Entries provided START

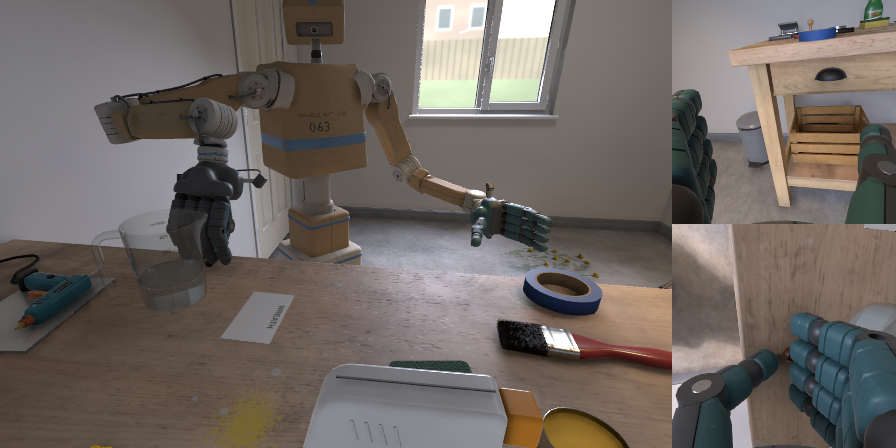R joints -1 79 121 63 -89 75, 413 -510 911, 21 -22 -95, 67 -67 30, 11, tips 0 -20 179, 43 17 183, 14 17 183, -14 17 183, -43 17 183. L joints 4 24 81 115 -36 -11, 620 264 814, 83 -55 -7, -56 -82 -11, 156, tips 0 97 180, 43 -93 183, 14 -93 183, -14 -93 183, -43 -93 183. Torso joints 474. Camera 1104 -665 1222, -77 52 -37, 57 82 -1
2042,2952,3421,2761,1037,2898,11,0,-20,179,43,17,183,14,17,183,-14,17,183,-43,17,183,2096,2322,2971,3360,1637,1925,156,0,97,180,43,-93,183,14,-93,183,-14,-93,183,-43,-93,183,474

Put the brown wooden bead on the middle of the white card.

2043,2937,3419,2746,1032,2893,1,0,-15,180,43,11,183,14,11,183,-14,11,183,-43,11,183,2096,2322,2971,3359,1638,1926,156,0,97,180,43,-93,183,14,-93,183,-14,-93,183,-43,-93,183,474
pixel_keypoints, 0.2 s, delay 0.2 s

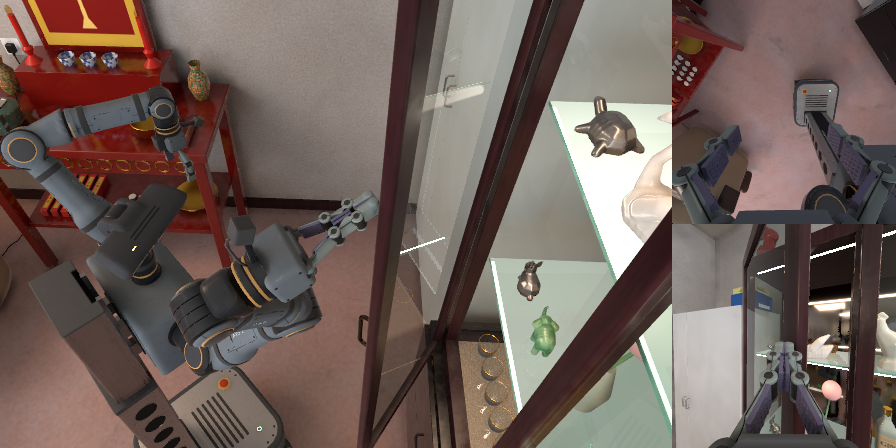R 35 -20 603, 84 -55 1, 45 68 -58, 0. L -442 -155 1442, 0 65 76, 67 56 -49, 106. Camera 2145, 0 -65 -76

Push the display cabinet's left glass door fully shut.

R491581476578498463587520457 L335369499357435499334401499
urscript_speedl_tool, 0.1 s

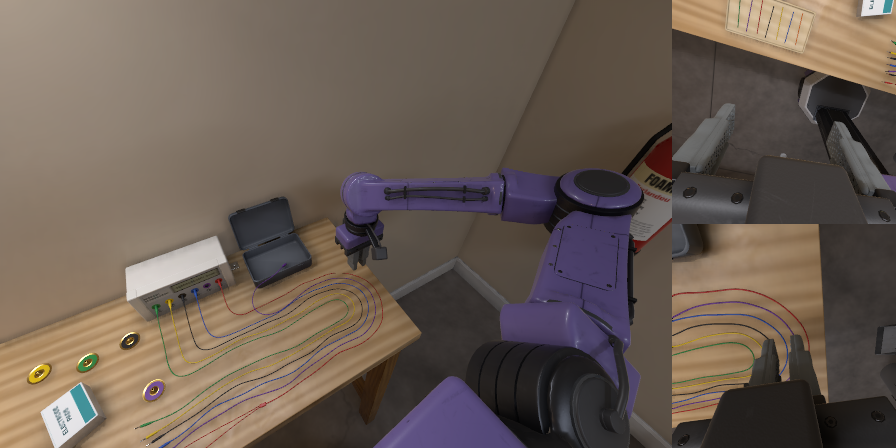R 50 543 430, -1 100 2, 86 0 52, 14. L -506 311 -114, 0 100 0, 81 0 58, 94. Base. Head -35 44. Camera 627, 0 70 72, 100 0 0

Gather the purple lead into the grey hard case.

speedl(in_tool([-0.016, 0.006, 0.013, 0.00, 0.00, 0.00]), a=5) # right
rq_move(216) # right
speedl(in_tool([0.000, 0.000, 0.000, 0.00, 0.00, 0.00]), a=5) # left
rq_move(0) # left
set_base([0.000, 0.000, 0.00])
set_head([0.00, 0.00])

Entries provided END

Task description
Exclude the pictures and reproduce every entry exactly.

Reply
R joints -1 79 121 63 -89 75, 413 -510 911, 21 -22 -95, 67 -67 30, 11, tips 0 -20 179, 43 17 183, 14 17 183, -14 17 183, -43 17 183. L joints 4 24 81 115 -36 -11, 620 264 814, 83 -55 -7, -56 -82 -11, 156, tips 0 97 180, 43 -93 183, 14 -93 183, -14 -93 183, -43 -93 183. Torso joints 474. Camera 1104 -665 1222, -77 52 -37, 57 82 -1
2042,2952,3421,2761,1037,2898,11,0,-20,179,43,17,183,14,17,183,-14,17,183,-43,17,183,2096,2322,2971,3360,1637,1925,156,0,97,180,43,-93,183,14,-93,183,-14,-93,183,-43,-93,183,474

Put the brown wooden bead on the middle of the white card.

2043,2937,3419,2746,1032,2893,1,0,-15,180,43,11,183,14,11,183,-14,11,183,-43,11,183,2096,2322,2971,3359,1638,1926,156,0,97,180,43,-93,183,14,-93,183,-14,-93,183,-43,-93,183,474
pixel_keypoints, 0.2 s, delay 0.2 s

R 35 -20 603, 84 -55 1, 45 68 -58, 0. L -442 -155 1442, 0 65 76, 67 56 -49, 106. Camera 2145, 0 -65 -76

Push the display cabinet's left glass door fully shut.

R491581476578498463587520457 L335369499357435499334401499
urscript_speedl_tool, 0.1 s

R 50 543 430, -1 100 2, 86 0 52, 14. L -506 311 -114, 0 100 0, 81 0 58, 94. Base. Head -35 44. Camera 627, 0 70 72, 100 0 0

Gather the purple lead into the grey hard case.

speedl(in_tool([-0.016, 0.006, 0.013, 0.00, 0.00, 0.00]), a=5) # right
rq_move(216) # right
speedl(in_tool([0.000, 0.000, 0.000, 0.00, 0.00, 0.00]), a=5) # left
rq_move(0) # left
set_base([0.000, 0.000, 0.00])
set_head([0.00, 0.00])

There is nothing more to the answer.